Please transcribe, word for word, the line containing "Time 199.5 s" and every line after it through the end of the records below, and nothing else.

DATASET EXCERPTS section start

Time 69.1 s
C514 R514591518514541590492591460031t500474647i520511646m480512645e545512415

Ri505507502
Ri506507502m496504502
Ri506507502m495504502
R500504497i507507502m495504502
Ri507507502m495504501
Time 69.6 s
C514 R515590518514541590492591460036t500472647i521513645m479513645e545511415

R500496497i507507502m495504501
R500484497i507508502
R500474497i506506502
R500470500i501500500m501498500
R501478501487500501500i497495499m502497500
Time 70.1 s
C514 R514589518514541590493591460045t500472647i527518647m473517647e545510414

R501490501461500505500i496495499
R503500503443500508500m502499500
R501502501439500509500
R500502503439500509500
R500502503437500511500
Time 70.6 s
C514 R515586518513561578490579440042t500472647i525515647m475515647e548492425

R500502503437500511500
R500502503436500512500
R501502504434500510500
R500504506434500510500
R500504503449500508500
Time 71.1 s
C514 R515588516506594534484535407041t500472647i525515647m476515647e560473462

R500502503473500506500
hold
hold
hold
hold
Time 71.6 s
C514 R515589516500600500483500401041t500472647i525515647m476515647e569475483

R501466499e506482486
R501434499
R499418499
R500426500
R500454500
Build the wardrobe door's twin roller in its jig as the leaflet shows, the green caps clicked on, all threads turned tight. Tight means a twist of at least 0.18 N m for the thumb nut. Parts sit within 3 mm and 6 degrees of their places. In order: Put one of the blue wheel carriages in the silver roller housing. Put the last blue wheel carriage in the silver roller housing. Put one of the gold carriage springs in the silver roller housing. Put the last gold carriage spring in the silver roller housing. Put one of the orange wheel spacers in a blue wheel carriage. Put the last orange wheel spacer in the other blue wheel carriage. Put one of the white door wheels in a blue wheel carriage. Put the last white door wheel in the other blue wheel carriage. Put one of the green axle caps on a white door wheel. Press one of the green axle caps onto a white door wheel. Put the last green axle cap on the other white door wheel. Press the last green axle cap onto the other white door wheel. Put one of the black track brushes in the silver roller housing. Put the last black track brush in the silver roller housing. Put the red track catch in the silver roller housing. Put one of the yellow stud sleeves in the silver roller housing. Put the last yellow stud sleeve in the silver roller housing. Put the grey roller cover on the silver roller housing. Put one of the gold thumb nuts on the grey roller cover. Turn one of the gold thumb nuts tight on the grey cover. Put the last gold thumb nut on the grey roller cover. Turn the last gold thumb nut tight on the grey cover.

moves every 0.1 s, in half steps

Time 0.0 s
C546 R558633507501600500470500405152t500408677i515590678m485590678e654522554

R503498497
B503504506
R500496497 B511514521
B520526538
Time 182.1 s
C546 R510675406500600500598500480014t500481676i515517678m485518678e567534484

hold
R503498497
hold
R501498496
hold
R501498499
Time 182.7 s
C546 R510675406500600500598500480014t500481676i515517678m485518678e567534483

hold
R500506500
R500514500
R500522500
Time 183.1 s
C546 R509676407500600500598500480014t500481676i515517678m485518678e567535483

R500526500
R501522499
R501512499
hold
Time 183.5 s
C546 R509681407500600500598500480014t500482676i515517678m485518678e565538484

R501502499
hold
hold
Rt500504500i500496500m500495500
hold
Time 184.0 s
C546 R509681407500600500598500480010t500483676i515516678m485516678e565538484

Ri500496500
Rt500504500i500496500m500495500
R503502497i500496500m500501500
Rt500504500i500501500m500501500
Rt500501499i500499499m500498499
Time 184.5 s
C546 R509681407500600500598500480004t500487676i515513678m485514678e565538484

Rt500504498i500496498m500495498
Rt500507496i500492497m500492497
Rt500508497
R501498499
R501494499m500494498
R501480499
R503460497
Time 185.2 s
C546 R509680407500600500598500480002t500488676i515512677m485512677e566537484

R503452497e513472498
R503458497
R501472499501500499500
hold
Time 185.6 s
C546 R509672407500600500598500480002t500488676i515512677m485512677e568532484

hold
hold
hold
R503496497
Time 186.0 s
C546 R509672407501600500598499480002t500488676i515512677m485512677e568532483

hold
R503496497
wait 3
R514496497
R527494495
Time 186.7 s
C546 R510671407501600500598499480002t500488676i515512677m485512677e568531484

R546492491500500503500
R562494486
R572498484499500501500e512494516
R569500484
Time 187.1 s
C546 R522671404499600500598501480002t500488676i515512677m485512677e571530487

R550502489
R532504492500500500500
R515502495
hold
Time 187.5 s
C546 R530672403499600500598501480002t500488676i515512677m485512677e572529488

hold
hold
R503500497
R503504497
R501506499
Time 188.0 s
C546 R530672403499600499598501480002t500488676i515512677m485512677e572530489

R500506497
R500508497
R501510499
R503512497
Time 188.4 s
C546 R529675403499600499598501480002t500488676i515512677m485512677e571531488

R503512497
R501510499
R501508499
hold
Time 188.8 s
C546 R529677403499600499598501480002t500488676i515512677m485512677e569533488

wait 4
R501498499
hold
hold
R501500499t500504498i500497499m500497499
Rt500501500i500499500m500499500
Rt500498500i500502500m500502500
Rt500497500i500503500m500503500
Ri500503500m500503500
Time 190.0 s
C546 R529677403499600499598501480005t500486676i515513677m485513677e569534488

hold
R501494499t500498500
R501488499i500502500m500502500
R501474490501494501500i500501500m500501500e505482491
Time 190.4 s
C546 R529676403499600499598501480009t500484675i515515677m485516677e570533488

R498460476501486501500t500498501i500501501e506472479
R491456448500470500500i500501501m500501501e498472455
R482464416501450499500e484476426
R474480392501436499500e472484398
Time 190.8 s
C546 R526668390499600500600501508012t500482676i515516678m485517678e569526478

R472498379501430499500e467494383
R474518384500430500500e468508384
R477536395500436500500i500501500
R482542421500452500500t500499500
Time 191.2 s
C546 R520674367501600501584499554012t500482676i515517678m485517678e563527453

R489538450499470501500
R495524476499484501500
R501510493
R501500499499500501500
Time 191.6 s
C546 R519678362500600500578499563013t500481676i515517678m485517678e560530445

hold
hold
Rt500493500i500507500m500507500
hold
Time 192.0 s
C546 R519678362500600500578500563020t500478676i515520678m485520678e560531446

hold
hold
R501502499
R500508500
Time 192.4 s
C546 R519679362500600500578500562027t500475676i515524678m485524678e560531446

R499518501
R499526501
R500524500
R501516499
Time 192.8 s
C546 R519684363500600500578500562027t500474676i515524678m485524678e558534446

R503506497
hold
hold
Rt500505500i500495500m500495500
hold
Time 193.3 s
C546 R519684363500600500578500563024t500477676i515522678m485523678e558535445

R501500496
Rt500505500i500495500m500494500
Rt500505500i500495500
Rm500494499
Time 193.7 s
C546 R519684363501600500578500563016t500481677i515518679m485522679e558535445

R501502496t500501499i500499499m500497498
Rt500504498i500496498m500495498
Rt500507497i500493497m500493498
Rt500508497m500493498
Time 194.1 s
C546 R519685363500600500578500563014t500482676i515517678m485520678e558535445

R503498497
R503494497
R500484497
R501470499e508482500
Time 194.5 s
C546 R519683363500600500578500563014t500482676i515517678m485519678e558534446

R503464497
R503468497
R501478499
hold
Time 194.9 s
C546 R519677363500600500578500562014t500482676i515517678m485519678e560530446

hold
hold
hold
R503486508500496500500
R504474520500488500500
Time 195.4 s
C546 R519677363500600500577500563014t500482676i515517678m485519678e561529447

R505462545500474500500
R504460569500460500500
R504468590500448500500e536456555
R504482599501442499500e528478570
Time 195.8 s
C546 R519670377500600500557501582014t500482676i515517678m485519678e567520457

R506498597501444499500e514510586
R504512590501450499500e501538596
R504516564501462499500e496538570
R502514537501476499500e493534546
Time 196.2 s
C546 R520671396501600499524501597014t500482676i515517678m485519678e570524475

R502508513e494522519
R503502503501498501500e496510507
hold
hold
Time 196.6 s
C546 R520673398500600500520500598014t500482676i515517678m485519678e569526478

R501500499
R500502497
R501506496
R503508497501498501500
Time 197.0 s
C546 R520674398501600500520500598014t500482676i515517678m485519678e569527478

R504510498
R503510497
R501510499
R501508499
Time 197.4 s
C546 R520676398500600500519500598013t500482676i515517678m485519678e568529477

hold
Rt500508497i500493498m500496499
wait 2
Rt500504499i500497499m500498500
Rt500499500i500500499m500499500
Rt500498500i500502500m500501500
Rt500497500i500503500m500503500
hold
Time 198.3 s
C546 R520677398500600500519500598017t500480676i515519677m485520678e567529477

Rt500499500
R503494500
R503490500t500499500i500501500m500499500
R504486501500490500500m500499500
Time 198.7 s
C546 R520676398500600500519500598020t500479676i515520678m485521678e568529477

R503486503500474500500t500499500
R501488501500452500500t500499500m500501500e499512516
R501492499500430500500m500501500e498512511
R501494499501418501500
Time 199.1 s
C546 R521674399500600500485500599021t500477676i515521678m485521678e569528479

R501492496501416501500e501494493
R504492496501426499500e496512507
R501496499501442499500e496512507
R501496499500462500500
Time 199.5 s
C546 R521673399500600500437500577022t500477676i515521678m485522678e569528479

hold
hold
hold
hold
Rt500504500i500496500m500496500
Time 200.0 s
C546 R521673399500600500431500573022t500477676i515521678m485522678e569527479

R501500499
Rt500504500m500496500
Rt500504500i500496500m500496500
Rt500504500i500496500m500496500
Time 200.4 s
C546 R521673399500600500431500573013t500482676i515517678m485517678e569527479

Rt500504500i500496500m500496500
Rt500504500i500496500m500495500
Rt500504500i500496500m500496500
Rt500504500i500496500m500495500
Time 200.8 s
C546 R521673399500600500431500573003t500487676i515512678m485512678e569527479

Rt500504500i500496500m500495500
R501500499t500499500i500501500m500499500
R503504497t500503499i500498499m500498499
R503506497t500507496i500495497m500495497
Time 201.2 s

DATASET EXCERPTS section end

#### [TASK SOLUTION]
Time 199.5 s
C546 R521673399500600500437500577022t500477676i515521678m485522678e569528479

hold
hold
hold
hold
Rt500504500i500496500m500496500
Time 200.0 s
C546 R521673399500600500431500573022t500477676i515521678m485522678e569527479

R501500499
Rt500504500m500496500
Rt500504500i500496500m500496500
Rt500504500i500496500m500496500
Time 200.4 s
C546 R521673399500600500431500573013t500482676i515517678m485517678e569527479

Rt500504500i500496500m500496500
Rt500504500i500496500m500495500
Rt500504500i500496500m500496500
Rt500504500i500496500m500495500
Time 200.8 s
C546 R521673399500600500431500573003t500487676i515512678m485512678e569527479

Rt500504500i500496500m500495500
R501500499t500499500i500501500m500499500
R503504497t500503499i500498499m500498499
R503506497t500507496i500495497m500495497
Time 201.2 s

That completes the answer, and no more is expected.